The band members carry the film with their irreverent personalities, absurd hijinks and deadpan responses to lame “women in rock”-type questions. When MTV’s Chris Norris broaches the subject, for example, Sparks shoots back: “How do you know we’re women?” On another occasion, the ladies plaster their recording studio with photos of naked men and invite Mötley Crüe — making an album next door — over to hang out. L7’s Hi-8 video recorder captures the Crüe’s wincing reactions and wounded masculinity in all their pathetic glory.

Sparks got the idea to do a documentary after she began archiving the band’s old footage before it all disintegrated.

“Then I thought, well, shit man, young people should really know about us,” she said, “because we had a blast doing all the shit we did. Yeah, we could be tough cookies, but we also could be really fucking funny. I thought that sort of angle of feminism needed to be represented for the public record.”

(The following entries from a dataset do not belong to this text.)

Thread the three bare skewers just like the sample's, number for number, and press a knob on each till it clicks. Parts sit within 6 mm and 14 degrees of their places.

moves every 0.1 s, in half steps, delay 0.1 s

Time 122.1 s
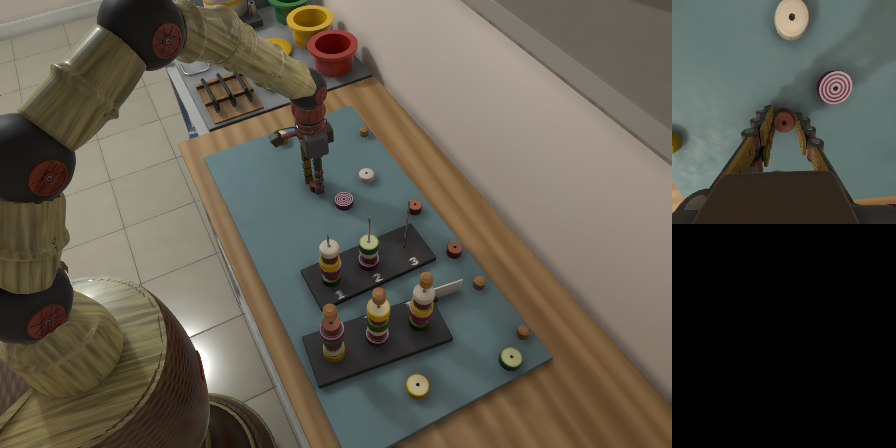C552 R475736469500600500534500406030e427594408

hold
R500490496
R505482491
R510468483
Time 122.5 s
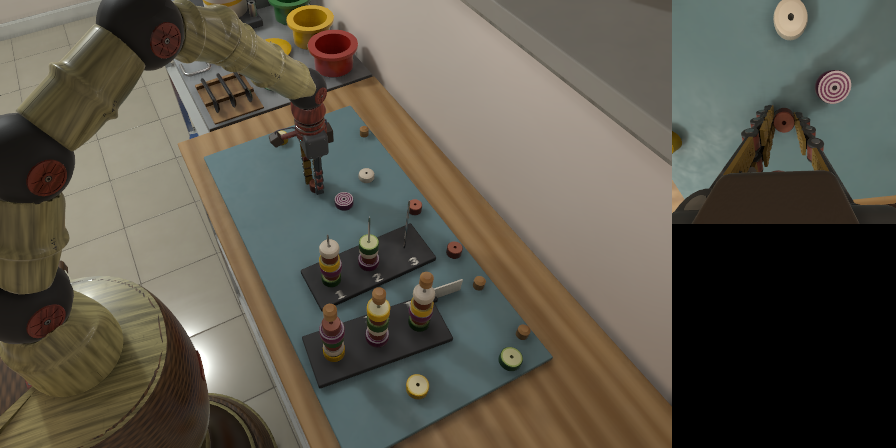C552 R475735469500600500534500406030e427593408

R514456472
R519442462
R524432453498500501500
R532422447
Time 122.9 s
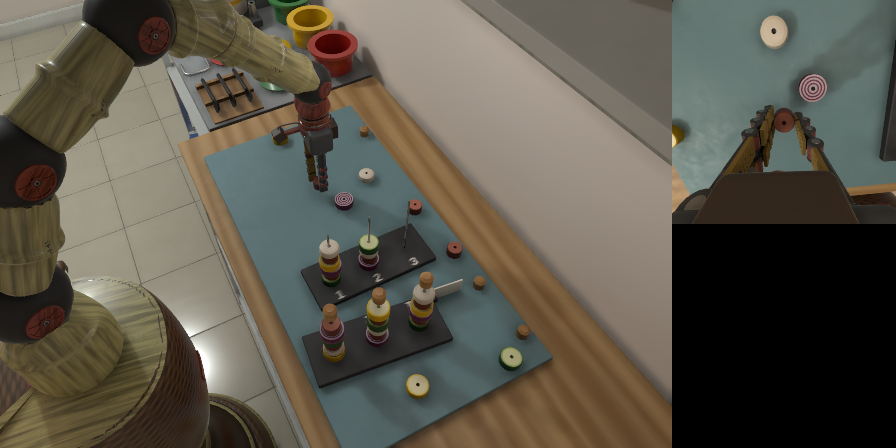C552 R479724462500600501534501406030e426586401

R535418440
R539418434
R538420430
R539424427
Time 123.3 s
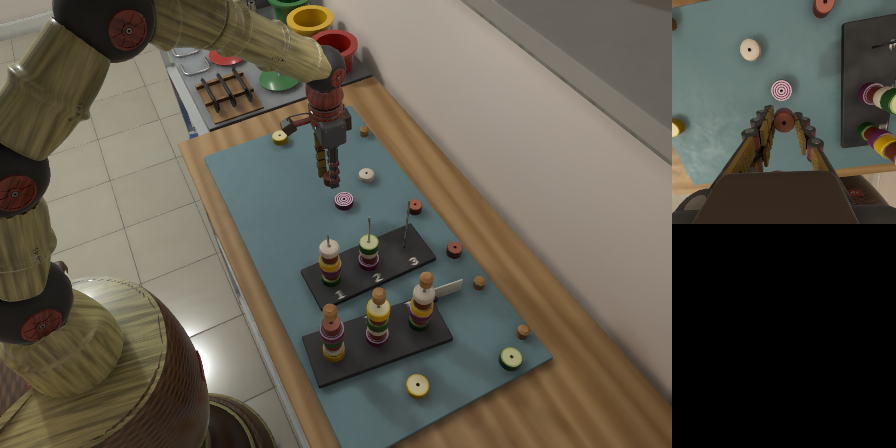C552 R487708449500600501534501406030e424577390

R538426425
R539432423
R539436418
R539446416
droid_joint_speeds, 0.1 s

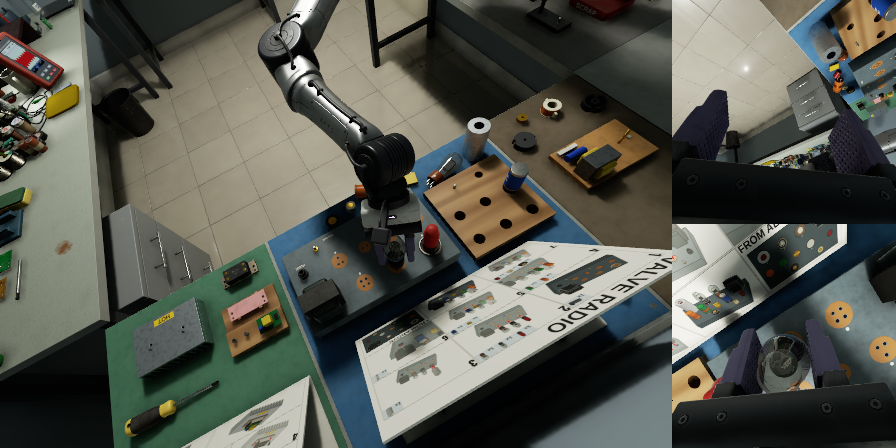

When Price was approached to direct Pretend We’re Dead, it was a natural fit. “I was very much part of that DIY world as a musician, but also as a filmmaker,” she said. “So going from seeing all those bands at Gabe’s to actually playing in bands around town a few years later, and then doing this film, it really rounded out that formative experience. It brought me back to that time in my life when I was wearing flannel shirts and spinning music on KRUI, and walking around campus with my guitar player boyfriend.”